The data collected by an investigator is in raw form and cannot offer any meaningful conclusion; hence, it needs to be organized properly. Therefore, the process of systematically arranging the collected data or raw data so that it can be easy to understand the data is known as organization of data. With the help of organized data, it becomes convenient for the investigator to perform further statistical treatments. The investigator can also compare the mass of similar data if the collected raw data is organized systematically. 

Classification of Data

A method of organization of data for the distribution of raw data into different classes based on their classifications is known as classification of data. In other words, classification of data means converting raw data collected by an investigator into statistical series in a way that provides meaningful conclusions. 
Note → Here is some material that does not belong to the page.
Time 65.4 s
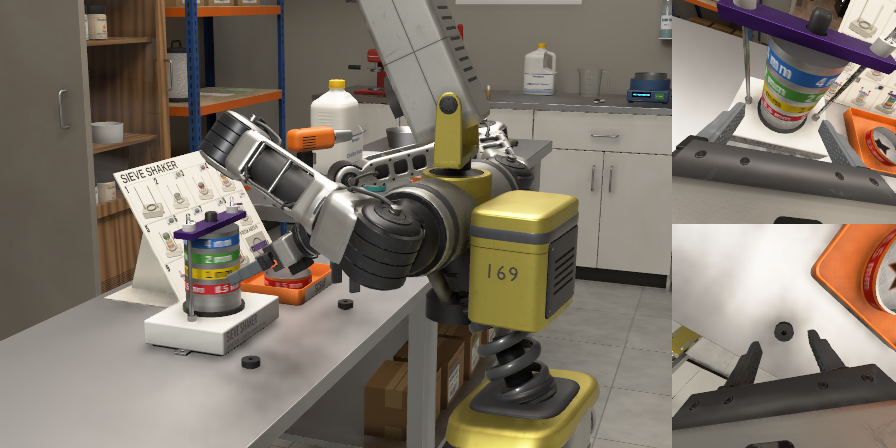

According to Conner, “Classification is the process of arranging things (either actually or notionally) in groups or classes according to their resemblances and affinities, and gives expression to the unity of attributes that may exist amongst a diversity of individuals.”

Based on the definition of classification of data by Conner, the two basic features of this process are:

  • The raw data is divided into different groups. For example, on the basis of marital status, people can be classified as married, unmarried, divorced and engaged.
  • The raw data is classified based on class similarities. All similar units of the raw data are put together in one class. For example, every educated person can be put together in one class and uneducated in another.

Each group or division of the raw data classified on the basis of their similarities is known as Class. 

For example, the population of a city can be classified or grouped based on their age, education, income, sex, marital status, etc., as it can provide the investigator with better conclusions for different purposes. 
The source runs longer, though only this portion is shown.